Sourcing Traditional Lakshmi Pad Aipan Art

If you want a durable, artisan-made Lakshmi Pad for display, several authenticated options exist. The Uttarakhand Hastshilp Vikas Parishad in Almora sells work from registered artisans. The Incredible India craft marketplace lists some Aipan sellers. Pahari Dukan on Almora's Lala Bazaar stocks hand-printed paper versions for Rs 150-400 per sheet depending on size. Wooden panel versions (geru wash on sal or sheesham wood with hand-drawn bisvar) run Rs 800-2,500 depending on the artisan and size.

I track the full motif index and site updates at this site. The second motif page covers the Saraswati Chowki and lotus at /aipan/saraswati-chowki-lotus.

The broader context for all Aipan motifs is at /aipan/what-is-aipan.

FAQ

What is Lakshmi Pad in Aipan?

Lakshmi Pad is an Aipan motif depicting two stylised feet of the goddess Lakshmi, drawn in white rice paste on a geru background. It is drawn at the main entrance of a Kumaoni home during Diwali, Harela, and after a birth — an invitation to the goddess to enter.

When is Lakshmi Pad drawn?

Primarily at Diwali (October-November) and Harela (mid-July), and after the birth of a child. Some households also draw it on Fridays during Navratri. It is the most occasion-flexible Aipan motif.

Where exactly is Lakshmi Pad placed?

At the main threshold — the front door step or platform — with the footprints facing inward. A second set is often drawn at the entrance to the puja room.

Are the feet facing in or out?

Always facing inward, pointing toward the interior of the home. Outward- facing footprints would suggest departure. This directionality is non-negotiable in the traditional form.
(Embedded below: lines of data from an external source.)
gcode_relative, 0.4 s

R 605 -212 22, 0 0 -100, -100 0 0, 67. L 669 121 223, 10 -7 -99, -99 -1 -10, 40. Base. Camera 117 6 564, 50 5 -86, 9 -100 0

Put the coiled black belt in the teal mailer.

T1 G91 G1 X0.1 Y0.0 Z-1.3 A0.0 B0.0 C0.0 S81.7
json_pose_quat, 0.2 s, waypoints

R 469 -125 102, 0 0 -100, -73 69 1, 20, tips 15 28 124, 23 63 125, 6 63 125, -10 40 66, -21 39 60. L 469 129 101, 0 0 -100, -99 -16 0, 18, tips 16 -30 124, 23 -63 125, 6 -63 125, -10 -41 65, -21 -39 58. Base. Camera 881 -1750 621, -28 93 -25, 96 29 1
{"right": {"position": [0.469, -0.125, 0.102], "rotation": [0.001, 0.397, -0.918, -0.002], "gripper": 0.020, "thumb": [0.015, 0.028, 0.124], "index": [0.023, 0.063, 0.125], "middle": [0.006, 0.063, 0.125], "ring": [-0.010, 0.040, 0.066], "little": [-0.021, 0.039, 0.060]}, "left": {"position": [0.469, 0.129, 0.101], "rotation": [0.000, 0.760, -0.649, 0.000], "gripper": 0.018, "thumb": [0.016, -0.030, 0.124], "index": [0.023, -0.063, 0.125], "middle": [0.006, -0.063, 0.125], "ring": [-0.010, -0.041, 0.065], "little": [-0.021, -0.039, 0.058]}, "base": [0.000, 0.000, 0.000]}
How many toes does a traditional Lakshmi Pad show?

Five toes per foot, like a human footprint. They are drawn as five small ovals at the top of the foot. Almora-district versions tend toward elongated toes; Pithoragarh variants toward rounder, more uniform shapes.

What other elements accompany the Lakshmi Pad?

Eight lotus petals in a ring around the feet, swastikas at the four corners, and a continuous dot chain border. More elaborate versions add a second lotus ring and a dotted path leading from the feet toward the home's interior.